How to rename an element of a sublist when the sublist is repeated several times?

Question

This is what I have: A list which contains sublists

A= [['filename.yaml','0001'],['filename.yaml','0001'],['filename.yaml','0001'], ['fname.yaml','0002'], ['fname.yaml','0002']]

What i want is to rename the first element of each sublist when the sublist is present more than once. The out put should be:

[['filename_0.yaml','0001'],['filename_1.yaml','0001'],['filename_2.yaml','0001'], ['fname_0.yaml','0002'], ['fname_1.yaml','0002']]

This is my code:

def asso_name_id(A):

for sublist in A:
    if A.count(sublist)>1:
        for i in range(A.count(sublist)):
            base=os.path.splitext(os.path.basename(sublist[0]))[0]
            sublist[0]=base+"_"+str(i)+'.yaml'

This is what i get with this code:

[['filename_0_1_2.yaml', '0001'], ['filename_0_1.yaml', '0001'], ['filename.yaml', '0001'], ['fname_0_1.yaml', '0002'], ['fname.yaml', '0002']]

What am I doing wrong and how can I fix it?

Answer 1

You can try this:

from itertools import chain
A= [['filename.yaml','0001'],['filename.yaml','0001'],['filename.yaml','0001'], ['fname.yaml','0002'], ['fname.yaml','0002']]

flattened = list(chain(*A))

new_dict = {}

for i in A:
    if i[0] not in new_dict:
        new_dict[i[0]] = 1

    else:
        new_dict[i[0]] += 1

final_list = []

for i in A:
    first = i[0].split(".")
    new = first[0]+"_"+str(abs(new_dict[i[0]]-flattened.count(i[0])))
    final_list.append([new+first[1], i[1]])

    new_dict[i[0]] -= 1

print final_list

Output:

[['filename_0yaml', '0001'], ['filename_1yaml', '0001'], ['filename_2yaml', '0001'], ['fname_0yaml', '0002'], ['fname_1yaml', '0002']]

Answer 2

At each sublist, you are checking how many identical ones there are, then you repeat x times the operation on the same sublist. That is why the second one it only does it twice, because the first one is no longer identical so it only detects 2 sublists identical. Instead, try this:

#!/usr/bin/python3 
import os
A= [['filename.yaml','0001'],['filename.yaml','0001'],['filename.yaml','0001'], ['fname.yaml','0002'],['fname.yaml','0002']]

def asso_name_id(A):

  for sublist in A
    if A.count(sublist) > 1:
            sublist_name = (sublist[0]+'.')[:-1]
            count = 0
            for s_list in A:
                if s_list[0] == sublist_name:
                        base=os.path.splitext(os.path.basename(s_list[0]))[0]
                        s_list[0]= base+"_"+str(count)+".yaml"
                        count += 1
  return A

print(asso_name_id(A))

Output:

[['filename_0.yaml', '0001'], ['filename_1.yaml', '0001'], ['filename_2.yaml', '0001'], ['fname_0.yaml', '0002'], ['fname_1.yaml', '0002']]

Answer 3

first = map(lambda (first, second): first, A)
second = map(lambda (first, second): second, A)
zip([item for sublist in [map(lambda inc: key + "_" + str(inc), range(value)) for key, value in Counter(first).iteritems()] for item in sublist], second)

Not a complete solution.
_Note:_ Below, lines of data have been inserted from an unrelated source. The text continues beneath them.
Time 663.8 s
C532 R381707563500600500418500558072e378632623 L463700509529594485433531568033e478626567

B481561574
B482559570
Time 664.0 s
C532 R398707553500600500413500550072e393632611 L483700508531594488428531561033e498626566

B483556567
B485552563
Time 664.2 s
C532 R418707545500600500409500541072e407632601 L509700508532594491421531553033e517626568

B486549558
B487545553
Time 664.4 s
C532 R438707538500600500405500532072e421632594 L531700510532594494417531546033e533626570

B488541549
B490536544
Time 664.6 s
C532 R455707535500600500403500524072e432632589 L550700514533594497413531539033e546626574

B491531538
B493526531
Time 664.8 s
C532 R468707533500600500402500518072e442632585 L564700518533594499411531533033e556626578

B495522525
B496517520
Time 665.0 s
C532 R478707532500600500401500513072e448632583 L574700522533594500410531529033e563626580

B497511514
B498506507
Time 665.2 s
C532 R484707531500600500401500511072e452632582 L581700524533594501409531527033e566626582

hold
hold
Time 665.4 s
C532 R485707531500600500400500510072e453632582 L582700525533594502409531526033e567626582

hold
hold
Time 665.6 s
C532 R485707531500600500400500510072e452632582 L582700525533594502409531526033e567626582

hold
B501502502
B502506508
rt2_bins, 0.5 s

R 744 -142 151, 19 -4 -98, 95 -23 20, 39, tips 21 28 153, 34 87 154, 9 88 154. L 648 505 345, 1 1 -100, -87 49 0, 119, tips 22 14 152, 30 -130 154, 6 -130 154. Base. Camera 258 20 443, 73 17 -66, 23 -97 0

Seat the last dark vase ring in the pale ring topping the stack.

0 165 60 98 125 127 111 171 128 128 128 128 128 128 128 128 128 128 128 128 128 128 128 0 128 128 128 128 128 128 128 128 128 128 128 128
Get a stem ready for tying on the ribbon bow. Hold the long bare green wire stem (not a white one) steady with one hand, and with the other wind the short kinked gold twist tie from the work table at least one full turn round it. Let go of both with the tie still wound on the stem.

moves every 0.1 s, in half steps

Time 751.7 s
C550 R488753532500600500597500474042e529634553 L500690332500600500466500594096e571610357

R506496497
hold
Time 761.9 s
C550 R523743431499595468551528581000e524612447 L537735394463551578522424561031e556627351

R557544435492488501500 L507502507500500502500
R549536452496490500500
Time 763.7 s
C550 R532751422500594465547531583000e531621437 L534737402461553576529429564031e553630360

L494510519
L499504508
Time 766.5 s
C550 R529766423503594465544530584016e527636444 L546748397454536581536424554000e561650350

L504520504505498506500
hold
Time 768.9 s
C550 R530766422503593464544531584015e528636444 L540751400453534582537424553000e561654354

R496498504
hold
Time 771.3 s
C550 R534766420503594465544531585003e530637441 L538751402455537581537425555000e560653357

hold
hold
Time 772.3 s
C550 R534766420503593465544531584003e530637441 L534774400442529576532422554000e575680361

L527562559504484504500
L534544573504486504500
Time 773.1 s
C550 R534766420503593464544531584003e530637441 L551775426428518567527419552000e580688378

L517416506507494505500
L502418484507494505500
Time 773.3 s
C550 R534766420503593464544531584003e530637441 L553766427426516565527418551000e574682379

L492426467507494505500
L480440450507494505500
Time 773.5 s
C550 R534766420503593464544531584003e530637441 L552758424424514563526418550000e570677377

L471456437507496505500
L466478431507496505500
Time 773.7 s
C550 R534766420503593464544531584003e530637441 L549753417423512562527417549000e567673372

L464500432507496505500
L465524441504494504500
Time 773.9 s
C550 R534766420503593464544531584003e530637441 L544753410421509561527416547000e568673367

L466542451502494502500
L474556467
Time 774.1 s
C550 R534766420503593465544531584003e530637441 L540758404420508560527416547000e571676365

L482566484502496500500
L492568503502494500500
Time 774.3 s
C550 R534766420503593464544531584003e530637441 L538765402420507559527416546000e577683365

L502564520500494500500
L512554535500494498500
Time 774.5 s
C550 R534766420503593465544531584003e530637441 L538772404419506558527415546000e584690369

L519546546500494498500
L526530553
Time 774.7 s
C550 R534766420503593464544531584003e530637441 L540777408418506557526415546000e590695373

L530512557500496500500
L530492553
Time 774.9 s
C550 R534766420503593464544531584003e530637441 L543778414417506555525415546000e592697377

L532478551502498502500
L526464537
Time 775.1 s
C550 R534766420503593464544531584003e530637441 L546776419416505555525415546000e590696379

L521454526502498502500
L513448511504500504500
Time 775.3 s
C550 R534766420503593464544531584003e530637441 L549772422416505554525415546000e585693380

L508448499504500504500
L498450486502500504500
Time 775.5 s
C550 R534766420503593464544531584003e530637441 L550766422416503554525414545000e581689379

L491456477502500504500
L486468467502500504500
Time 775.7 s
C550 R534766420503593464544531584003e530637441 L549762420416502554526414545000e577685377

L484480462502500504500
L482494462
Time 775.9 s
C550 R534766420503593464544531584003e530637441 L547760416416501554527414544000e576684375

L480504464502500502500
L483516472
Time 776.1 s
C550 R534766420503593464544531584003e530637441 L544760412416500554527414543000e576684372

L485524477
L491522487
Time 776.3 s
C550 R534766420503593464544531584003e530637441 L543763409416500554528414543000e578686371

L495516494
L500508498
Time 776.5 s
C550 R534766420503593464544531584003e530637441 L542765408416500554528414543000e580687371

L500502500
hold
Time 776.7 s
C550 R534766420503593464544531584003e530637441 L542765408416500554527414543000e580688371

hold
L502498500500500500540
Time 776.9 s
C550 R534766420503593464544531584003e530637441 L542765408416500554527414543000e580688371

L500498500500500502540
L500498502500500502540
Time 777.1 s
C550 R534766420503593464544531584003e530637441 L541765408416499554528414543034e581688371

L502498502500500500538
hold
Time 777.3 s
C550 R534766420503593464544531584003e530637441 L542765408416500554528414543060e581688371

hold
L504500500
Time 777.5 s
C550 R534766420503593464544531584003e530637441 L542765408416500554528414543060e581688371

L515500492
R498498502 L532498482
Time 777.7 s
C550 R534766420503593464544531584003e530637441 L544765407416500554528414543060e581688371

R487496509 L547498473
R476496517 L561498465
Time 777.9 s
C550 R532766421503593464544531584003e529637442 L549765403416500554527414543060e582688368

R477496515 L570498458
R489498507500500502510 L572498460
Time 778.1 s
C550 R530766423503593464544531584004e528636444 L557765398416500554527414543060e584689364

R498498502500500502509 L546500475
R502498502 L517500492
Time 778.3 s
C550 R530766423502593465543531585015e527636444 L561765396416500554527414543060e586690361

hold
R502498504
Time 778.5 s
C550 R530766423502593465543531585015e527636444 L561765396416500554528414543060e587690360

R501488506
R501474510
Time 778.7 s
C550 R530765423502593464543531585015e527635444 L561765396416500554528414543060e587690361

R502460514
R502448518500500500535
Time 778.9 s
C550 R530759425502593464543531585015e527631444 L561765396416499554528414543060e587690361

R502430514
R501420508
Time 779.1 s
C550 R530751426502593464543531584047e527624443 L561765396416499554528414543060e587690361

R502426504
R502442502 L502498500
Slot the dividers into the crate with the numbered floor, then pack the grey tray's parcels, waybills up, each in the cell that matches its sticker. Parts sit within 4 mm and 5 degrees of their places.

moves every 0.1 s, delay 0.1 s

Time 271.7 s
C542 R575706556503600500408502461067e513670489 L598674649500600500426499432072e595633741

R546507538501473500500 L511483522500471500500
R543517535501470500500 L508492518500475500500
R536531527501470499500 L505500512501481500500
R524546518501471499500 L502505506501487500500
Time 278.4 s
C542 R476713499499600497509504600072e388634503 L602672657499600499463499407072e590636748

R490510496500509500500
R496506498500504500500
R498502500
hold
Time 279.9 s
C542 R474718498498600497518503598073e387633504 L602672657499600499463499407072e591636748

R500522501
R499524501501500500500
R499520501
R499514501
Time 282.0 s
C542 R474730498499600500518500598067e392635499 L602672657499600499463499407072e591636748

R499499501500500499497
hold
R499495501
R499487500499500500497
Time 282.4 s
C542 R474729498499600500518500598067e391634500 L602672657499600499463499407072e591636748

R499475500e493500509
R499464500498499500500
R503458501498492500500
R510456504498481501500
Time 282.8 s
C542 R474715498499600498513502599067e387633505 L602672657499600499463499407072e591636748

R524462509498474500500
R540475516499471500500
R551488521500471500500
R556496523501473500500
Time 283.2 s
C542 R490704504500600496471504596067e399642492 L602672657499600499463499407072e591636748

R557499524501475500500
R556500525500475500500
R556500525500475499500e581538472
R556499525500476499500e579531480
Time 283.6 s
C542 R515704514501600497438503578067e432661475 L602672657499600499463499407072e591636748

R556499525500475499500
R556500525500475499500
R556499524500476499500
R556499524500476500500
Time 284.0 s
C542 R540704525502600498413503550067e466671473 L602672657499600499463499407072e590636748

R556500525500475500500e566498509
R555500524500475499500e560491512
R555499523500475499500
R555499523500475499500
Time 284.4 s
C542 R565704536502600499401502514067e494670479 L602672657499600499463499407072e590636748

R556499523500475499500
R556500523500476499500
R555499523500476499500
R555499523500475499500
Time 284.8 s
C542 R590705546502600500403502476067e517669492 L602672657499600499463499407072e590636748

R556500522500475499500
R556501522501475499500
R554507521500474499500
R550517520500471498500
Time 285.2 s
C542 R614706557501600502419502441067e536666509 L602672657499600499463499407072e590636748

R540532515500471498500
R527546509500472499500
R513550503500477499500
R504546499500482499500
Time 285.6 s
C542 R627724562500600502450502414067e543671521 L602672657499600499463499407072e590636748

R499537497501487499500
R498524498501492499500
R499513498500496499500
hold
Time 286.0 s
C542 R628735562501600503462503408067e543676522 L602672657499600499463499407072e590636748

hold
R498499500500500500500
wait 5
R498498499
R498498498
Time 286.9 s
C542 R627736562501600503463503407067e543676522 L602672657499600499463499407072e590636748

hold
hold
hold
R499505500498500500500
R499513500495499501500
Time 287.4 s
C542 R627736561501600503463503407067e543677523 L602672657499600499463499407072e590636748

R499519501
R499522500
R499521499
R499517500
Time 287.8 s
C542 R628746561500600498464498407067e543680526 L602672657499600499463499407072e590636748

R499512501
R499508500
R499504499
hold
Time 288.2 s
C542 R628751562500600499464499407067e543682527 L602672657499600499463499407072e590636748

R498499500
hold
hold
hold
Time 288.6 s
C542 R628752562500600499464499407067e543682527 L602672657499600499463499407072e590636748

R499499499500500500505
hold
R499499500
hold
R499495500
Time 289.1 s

Still need to string split on yaml. Order of operations 1. Get just the file names 2. Get just the '000X's 3. Count the file names 4. for each file name create a new filename with _Y where Y <= number of occurrences (using Counter class) 5. Zip this with 2)

Answer 4

A simple solution using List comprehensions

import collections
import itertools as IT

A= [['filename.yaml','0001'],['filename.yaml','0001'],['filename.yaml','0001'], ['fname.yaml','0002'], ['fname.yaml','0002']]

counter1 = IT.count(0)
counter2 = IT.count(0)

A = [['filename_{0}.yaml'.format(next(counter1)),sub_list[1]] 
       if sub_list[0]=='filename.yaml' else ['fname_{0}.yaml'.format(next(counter2)),sub_list[1]] 
       for sub_list in A ]

print(A)

output:

[['filename_0.yaml', '0001'], ['filename_1.yaml', '0001'], ['filename_2.yaml', '0001'], ['fname_0.yaml', '0002'], ['fname_1.yaml', '0002']]

List comprehension explained

For each list (sub_list) in A if the sub_list[0] i.e first element of sub_list is 'filename.yaml' then format it to 'filename_{0}.yaml' else 'fname_{0}.yaml' where {0} will hold our variable counter.

Use a counter starting from 0 and use next() to increment the counter.

Note: use two counters.